Inca Trail, 2007
Updated: Dec 28, 2022
Led by the inimitable Solay and Leon of United Mice Outfitters, my mom and I undertook the four day, three night, 26-mile trek to Machu Picchu. I didn't keep a journal, but here's one potentially amusing story:
When we arrived in Cuzco, I had a bad cold. The discerning diagnostician may have even called it the flu. And so my plan was just to hang out with my mom at the back of our group, taking it easy and not licking or sneezing on any people or shared equipment.
On the first day of our trek, our guides passed around some coca leaves. "Don't worry," they reassured us. "They are just a mild stimulant to help with the altitude, and are totally legal."
So I tucked a couple of coca leaves in my cheek as I huffed up the legendary "Inca steps" (tall blocks of granite) on Day 1.
By Day 2, I was feeling a lot better—so much better, in fact, that I felt like running the Inca Trail. At the time, I was doing triathlons, and so it wasn't altogether unreasonable that I could keep up a good pace. Yet I found myself actually trotting with two young British men at the front of our pack.
For three days, at altitudes of up to almost 13,900 feet, I ran up and down the Inca Steps. Like a baseball pitcher dipping snuff, I kept a pinch of chewed coca leaf in my jowl.
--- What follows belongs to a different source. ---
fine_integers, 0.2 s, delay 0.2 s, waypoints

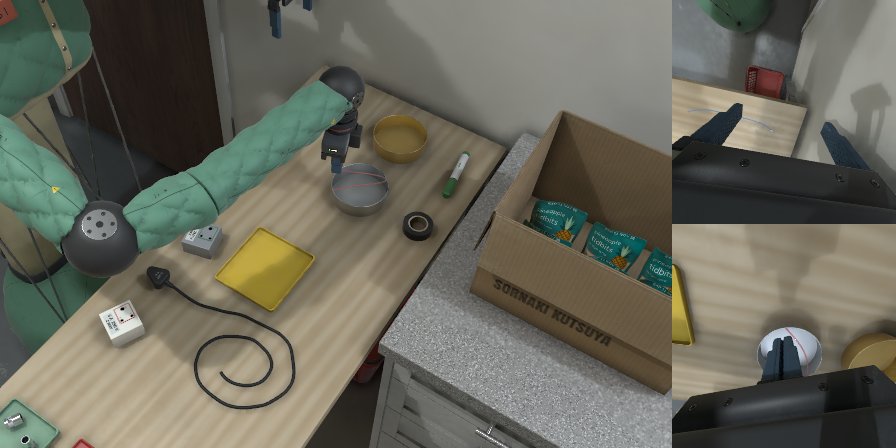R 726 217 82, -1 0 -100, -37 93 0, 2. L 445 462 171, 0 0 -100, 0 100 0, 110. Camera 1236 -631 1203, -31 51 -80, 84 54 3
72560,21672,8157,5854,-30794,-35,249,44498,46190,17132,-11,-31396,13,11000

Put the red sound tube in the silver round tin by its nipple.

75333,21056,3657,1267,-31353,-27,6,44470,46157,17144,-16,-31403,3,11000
The Inca Trail, Sayaqmarka, Wiñay Wayna, and Machu Picchu were all magnificent, and you can find loads of pictures here and here. But as impressed as I was by the architectural achievements of the Inca Empire, I was also pretty stoked by my physical performance. Although I had started the trail at a virally impaired crawl, I wound up running most of the thing.
When we got back to Cuzco, though, I went straight to bed, and didn't wake up for 19 hours. "I guess I'm not completely over my cold," I thought between fever dreams and gulps of orange juice.
It's a testament to my naiveté that I didn't put the pieces together until years later: I ran most of the Inca Trail not because I was some stellar triathlete, but because I was high on coca leaves.
TL;DR: Idiot ate too many coca leaves and ran the Inca Trail while recovering from the flu.